Bam! revelation! I know where I'm going! I roll my window down (because unfamiliar cities are always better with the windows down) and a wave of heat hits me and I smell mexican food and dirty socks and keep pressing on (I hope all of Vegas doesn't smell like this).
All day I wander around, from street to street, but my goals were not the usual goals of tourists, no no, they were to go to every thrift store in Vegas (yes you may say it, I am a PARTY ANIMAL). Salvation Army (is pure awesomeness), Goodwill (makes me cry with joy), Savers (is overrated), Savers (Is overpriced), Savers (Is huge) Goodwill (some more). I now have filled the car with a GIANT bag of stuff that I only shelled out a whopping twenty buckaroos for. I feel the sweet burn of success and when I pick Matt up, I proudly present the loot. He laughs and we make our way to the strip...and that was the last of our happiness.

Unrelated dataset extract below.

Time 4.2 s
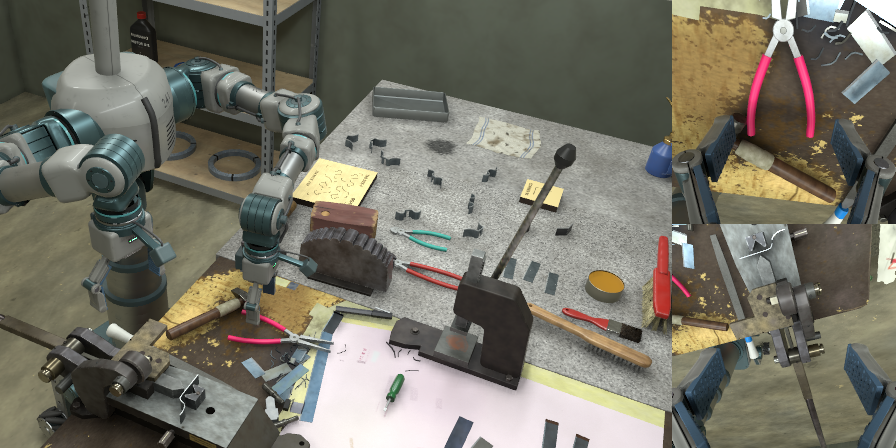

See this Matt, he's not such a fan of Vegas. So I was out to prove him wrong, I told him we'd have fun, see shows, take funny pictures. So we park and start meandering and we get to our first cross walk....big mistake. These tiny little men with neon green shirts start coming towards us, clicking their cards together, and shoving their cards in our hands, the sidewalk is completely covered with the cards. What are these mysterious cards I wonder? I take a glance and see filth, total filth with terrible with pictures of nude girls on them that say, "Girls directly to you." (or something unremarkable and stupid)

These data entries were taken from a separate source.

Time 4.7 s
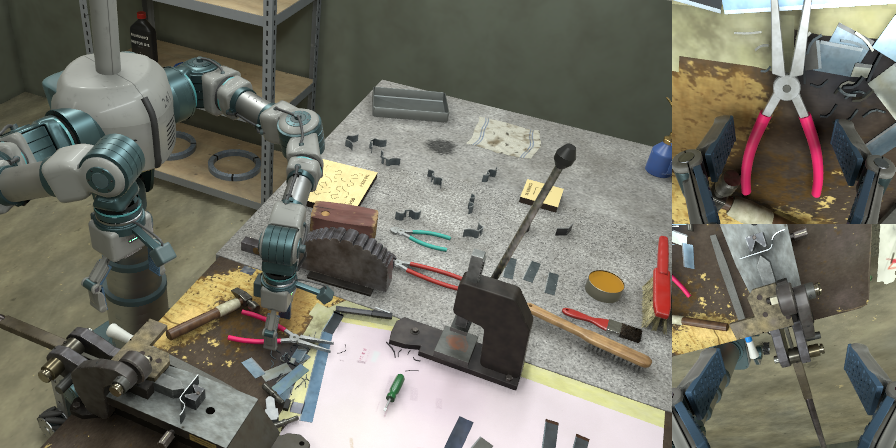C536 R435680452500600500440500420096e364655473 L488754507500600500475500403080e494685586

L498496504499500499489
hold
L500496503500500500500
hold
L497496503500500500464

I'm completely filled with anger, "This is my husband your trying to give these cards to" I think in my head. "Your handing these out to little children!" my mind screams. We keep pushing our way through the crowd hoping that we can escape the reach of the pushy neon men. I considered taking their huge stack of cards and do something drastic like throw them in trash but decided that might be a little too bold so I just quicken my step. Finally we make our way to get our tickets to Cirque De Soleil and their sold out (sold out? sold out???). So we ask what tickets are left, "Playboy is having a comedy skit." oh why yes please, because we haven't had enough porn shoved in our face yet. We walk away defeated and the rest of our night was spent walking through the pushy neons, clicking their cards like a little field of crickets
I'll just put it nicely and say the best part of the day was eating nutella ice cream and playing I spy with street performers (best entertainment of the night, I REALLY need to know how to get a hold of a transformer suit.)
So the rest of the trip we steered clear from the strip, ate ourselves some sushi and got the heck out of there. Sorry guys, but I am no longer a fan of Vegas. We're not going back any time soon.